Page MenuHomePhabricator

Create a cookbook to execute Kafka rolling upgrades
Closed, ResolvedPublic

Description

Starting point: https://docs.google.com/document/d/1eHqkgKZitERH3M4NkJPA3qW3qWqF4haIkyMbZLJtATw/edit?tab=t.0

We should create a cookbook to upgrade single kafka brokers and/or an entire cluster to Kafka 3.5 safely. Ideally this work will be reused in the future to ease migrations to future versions, without waiting years to do it like we have been done for Kafka 1.1 :D

Event Timeline

elukey triaged this task as Medium priority.Feb 12 2026, 9:49 AM

From the tests in T416670, the procedure should be:

  • Disable puppet on all target brokers.
  • Merge a puppet change that sets the new target distribution, like https://gerrit.wikimedia.org/r/c/operations/puppet/+/1239142
  • For every broker:
    • systemctl stop kafka (needed to avoid race conditions between the old and new kafka processes trying to hold a zk session).
    • force a puppet run

Note: rollout and rollback are the same, the only thing that changes is the puppet patch. It is questionable if we want to have a full rollback solution or just allow the user to file a new puppet patch and restart the cookbook.

At this point the cluster is running the new kafka code, but inter.broker.protocol.version is still using the old value. Due to a change happened in the way the schema related to the clients' offset schema, rolling back is not possible after changing this value.

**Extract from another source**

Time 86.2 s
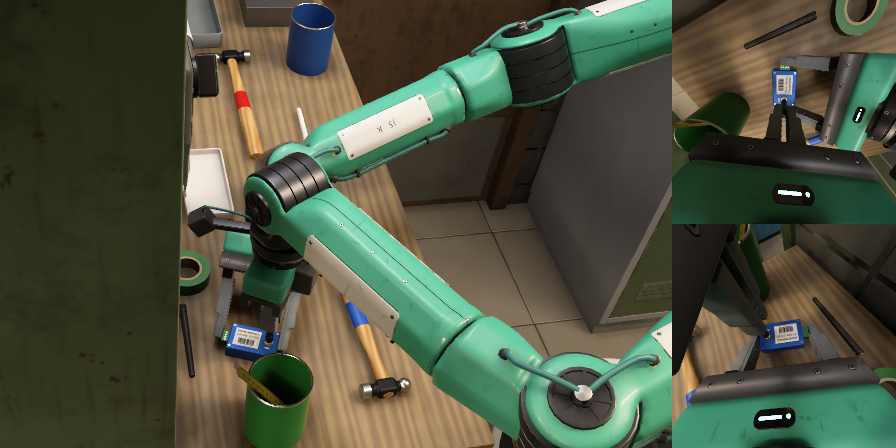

So the user should likely wait a couple of days before proceeding further.

Then, it is sufficient to merge the inter.broker.protocol.version upgrade and roll restart brokers one at the time.

So ideally two cookbooks, very simple ones.

Change #1247942 had a related patch set uploaded (by Elukey; author: Elukey):

[operations/cookbooks@master] WIP: add sre.kafka.change-confluent-distro-version

https://gerrit.wikimedia.org/r/1247942

Change #1248430 had a related patch set uploaded (by Elukey; author: Elukey):

[operations/puppet@production] role::kafka::test::broker: upgrade Kafka to 3.5

https://gerrit.wikimedia.org/r/1248430

Change #1248430 merged by Elukey:

[operations/puppet@production] role::kafka::test::broker: upgrade Kafka to 3.5

https://gerrit.wikimedia.org/r/1248430

Change #1247942 merged by Elukey:

[operations/cookbooks@master] Add the sre.kafka.change-confluent-distro-version cookbook

https://gerrit.wikimedia.org/r/1247942

Change #1249940 had a related patch set uploaded (by Elukey; author: Elukey):

[operations/puppet@production] role::kafka::test::broker: move to Confluent Kafka 3.7

https://gerrit.wikimedia.org/r/1249940

Change #1249940 merged by Elukey:

[operations/puppet@production] role::kafka::test::broker: move to Confluent Kafka 3.7

https://gerrit.wikimedia.org/r/1249940

Change #1262008 had a related patch set uploaded (by Elukey; author: Elukey):

[operations/puppet@production] role::kafka::test: update the inter broker protocol

https://gerrit.wikimedia.org/r/1262008

Change #1262008 merged by Elukey:

[operations/puppet@production] role::kafka::test: update the inter broker protocol

https://gerrit.wikimedia.org/r/1262008

Change #1262031 had a related patch set uploaded (by Elukey; author: Elukey):

[operations/puppet@production] Move kafka-test1006 to Trixie

https://gerrit.wikimedia.org/r/1262031

Change #1262031 merged by Elukey:

[operations/puppet@production] Move kafka-test1006 to Trixie

https://gerrit.wikimedia.org/r/1262031

elukey claimed this task.